In this dissertation we consider the most commonly used objective, the connectivity metric, where we aim to minimize the number of different blocks connected by each hyperedge.
The most successful heuristic for balanced partitioning is the multilevel approach, which consists of three phases.
In the coarsening phase, vertex clusters are contracted to obtain a sequence of structurally similar but successively smaller hypergraphs.
Once sufficiently small, an initial partition is computed.
Lastly, the contractions are successively undone in reverse order, and an iterative improvement algorithm is employed to refine the projected partition on each level.
An important aspect in designing practical heuristics for optimization problems is the trade-off between solution quality and running time.

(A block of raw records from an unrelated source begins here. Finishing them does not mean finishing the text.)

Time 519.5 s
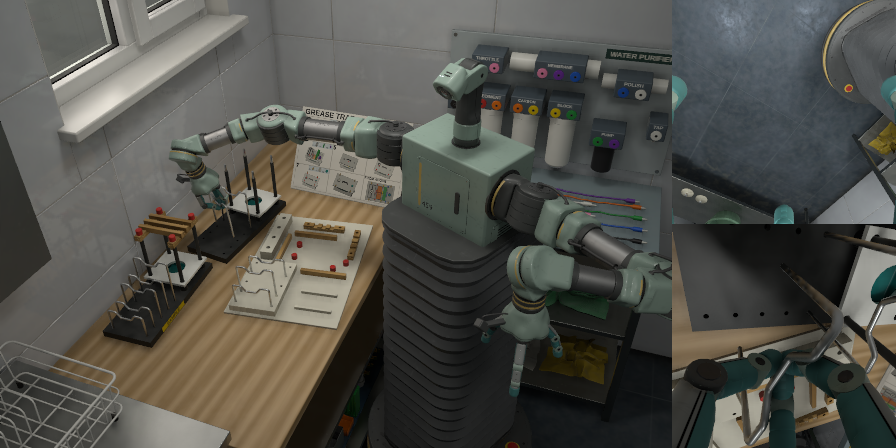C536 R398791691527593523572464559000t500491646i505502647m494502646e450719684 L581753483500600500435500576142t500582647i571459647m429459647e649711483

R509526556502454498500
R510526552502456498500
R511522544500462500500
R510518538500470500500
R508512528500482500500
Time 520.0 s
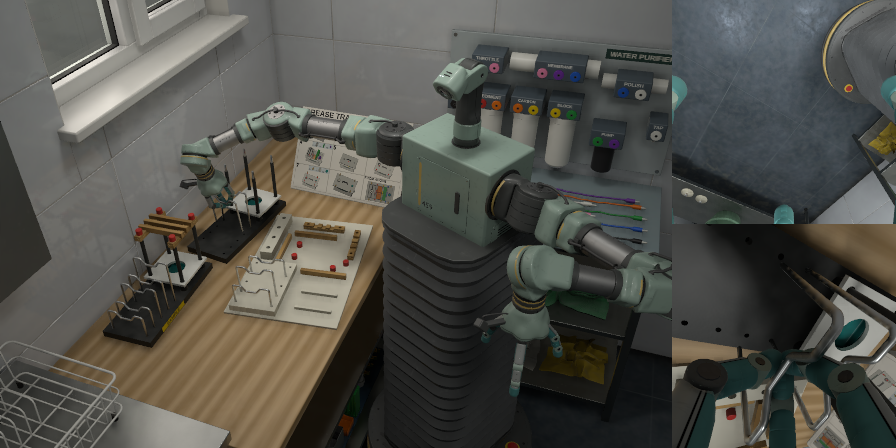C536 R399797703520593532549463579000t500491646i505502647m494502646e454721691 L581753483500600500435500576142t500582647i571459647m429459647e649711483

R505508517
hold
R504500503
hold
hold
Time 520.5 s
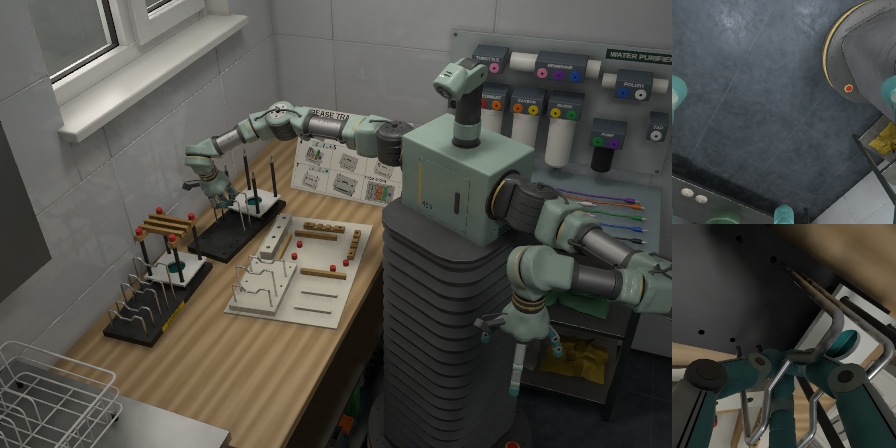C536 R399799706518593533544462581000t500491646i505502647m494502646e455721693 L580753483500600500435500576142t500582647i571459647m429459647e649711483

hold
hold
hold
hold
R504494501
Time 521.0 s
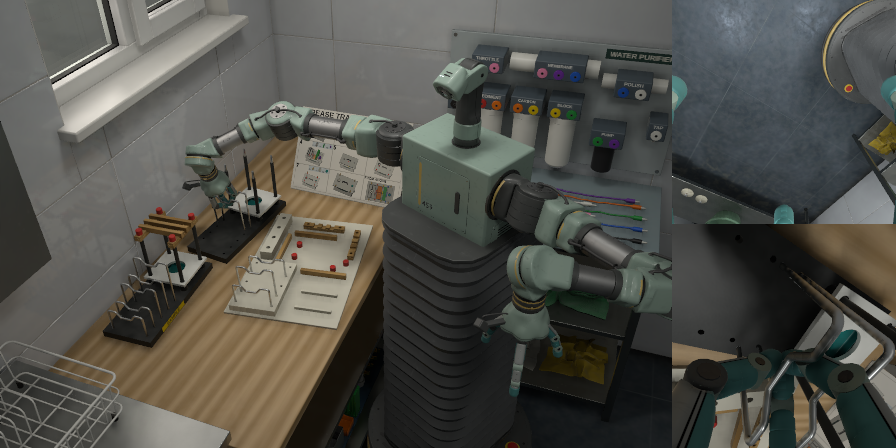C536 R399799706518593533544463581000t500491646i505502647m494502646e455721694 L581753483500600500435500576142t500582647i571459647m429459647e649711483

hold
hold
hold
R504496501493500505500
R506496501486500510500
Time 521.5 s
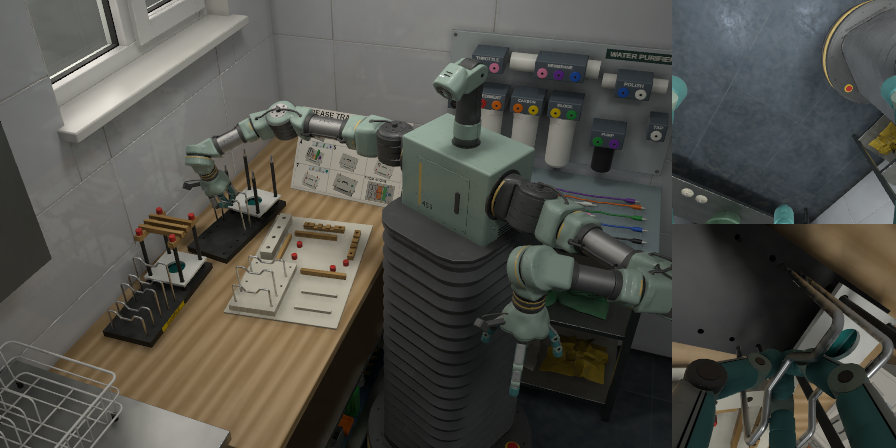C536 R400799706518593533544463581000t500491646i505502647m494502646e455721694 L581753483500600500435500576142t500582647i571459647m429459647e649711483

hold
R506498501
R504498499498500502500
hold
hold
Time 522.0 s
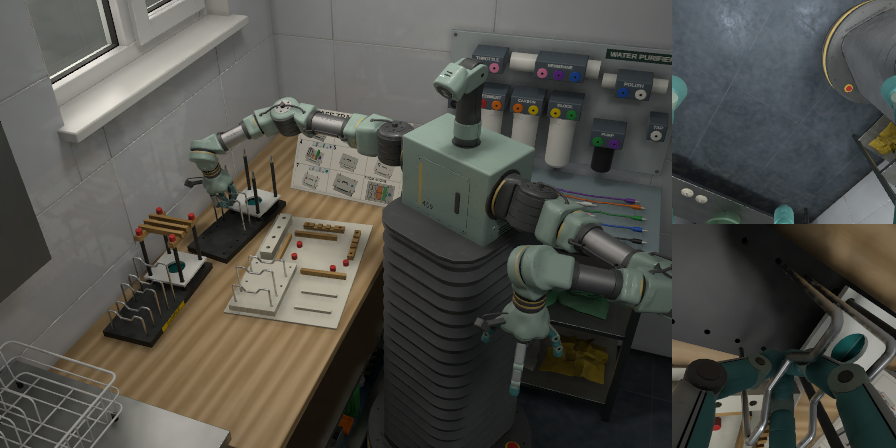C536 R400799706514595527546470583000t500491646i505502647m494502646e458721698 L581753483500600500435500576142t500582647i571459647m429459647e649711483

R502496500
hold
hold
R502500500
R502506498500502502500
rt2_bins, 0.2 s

The appropriate trade-off depends on the specific application, the size of the data sets, and the computational resources available to solve the problem.
Existing algorithms are either slow, sequential and offer high solution quality, or are simple, fast, easy to parallelize, and offer low quality.

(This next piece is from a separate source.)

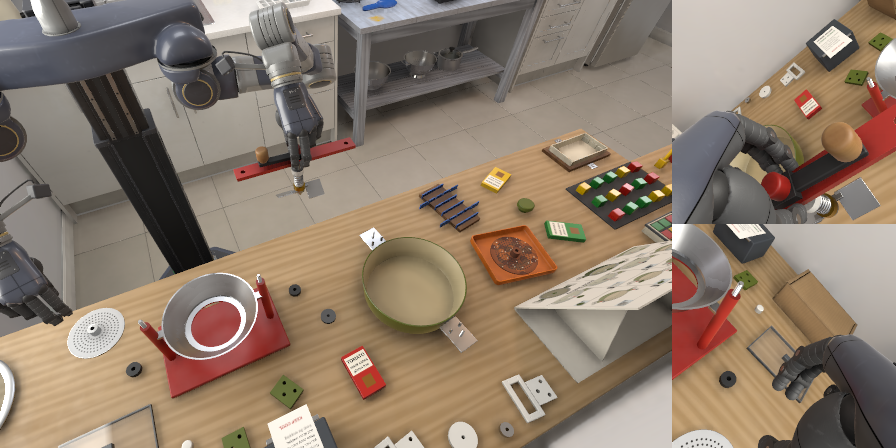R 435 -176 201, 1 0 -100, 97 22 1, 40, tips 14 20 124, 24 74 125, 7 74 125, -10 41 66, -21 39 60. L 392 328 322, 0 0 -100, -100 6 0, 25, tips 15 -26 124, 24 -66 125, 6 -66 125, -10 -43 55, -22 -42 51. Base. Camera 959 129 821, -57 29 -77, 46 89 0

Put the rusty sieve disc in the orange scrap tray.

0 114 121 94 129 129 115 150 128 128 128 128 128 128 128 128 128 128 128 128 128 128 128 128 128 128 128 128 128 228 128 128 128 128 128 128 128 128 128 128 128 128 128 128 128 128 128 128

While this trade-off cannot be avoided entirely, our goal is to close the gaps as much as possible.
We achieve this by improving the state of the art in all non-trivial areas of the trade-off landscape with only a few techniques, but employed in two different ways.
Furthermore, most research on parallelization has focused on distributed memory, which neglects the greater flexibility of shared-memory algorithms and the wide availability of commodity multi-core machines.

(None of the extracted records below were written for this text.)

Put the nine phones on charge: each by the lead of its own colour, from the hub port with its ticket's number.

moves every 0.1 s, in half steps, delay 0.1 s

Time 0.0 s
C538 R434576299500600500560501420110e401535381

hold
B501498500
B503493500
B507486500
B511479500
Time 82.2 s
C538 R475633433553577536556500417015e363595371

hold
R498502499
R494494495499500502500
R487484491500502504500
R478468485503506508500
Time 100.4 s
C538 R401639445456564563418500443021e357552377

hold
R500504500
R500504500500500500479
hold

In this thesis, we therefore design and revisit fundamental techniques for each phase of the multilevel approach, and develop highly efficient shared-memory parallel implementations thereof.
We consider two iterative improvement algorithms, one based on the Fiduccia-Mattheyses (FM) heuristic, and one based on label propagation.
For these, we propose a variety of techniques to improve the accuracy of gains when moving vertices in parallel, as well as low-level algorithmic improvements.
For coarsening, we present a parallel variant of greedy agglomerative clustering with a novel method to resolve cluster join conflicts on-the-fly.
Combined with a preprocessing phase for coarsening based on community detection, a portfolio of from-scratch partitioning algorithms, as well as recursive partitioning with work-stealing, we obtain our first parallel multilevel framework.
It is the fastest partitioner known, and achieves medium-high quality, beating all parallel partitioners, and is close to the highest quality sequential partitioner.
Our second contribution is a parallelization of an n-level approach, where only one vertex is contracted and uncontracted on each level.
This extreme approach aims at high solution quality via very fine-grained, localized refinement, but seems inherently sequential.
We devise an asynchronous n-level coarsening scheme based on a hierarchical decomposition of the contractions, as well as a batch-synchronous uncoarsening, and later fully asynchronous uncoarsening.
In addition, we adapt our refinement algorithms, and also use the preprocessing and portfolio.
This scheme is highly scalable, and achieves the same quality as the highest quality sequential partitioner (which is based on the same components), but is of course slower than our first framework due to fine-grained uncoarsening.
The last ingredient for high quality is an iterative improvement algorithm based on maximum flows.
In the sequential setting, we first improve an existing idea by solving incremental maximum flow problems, which leads to smaller cuts and is faster due to engineering efforts.
Subsequently, we parallelize the maximum flow algorithm and schedule refinements in parallel.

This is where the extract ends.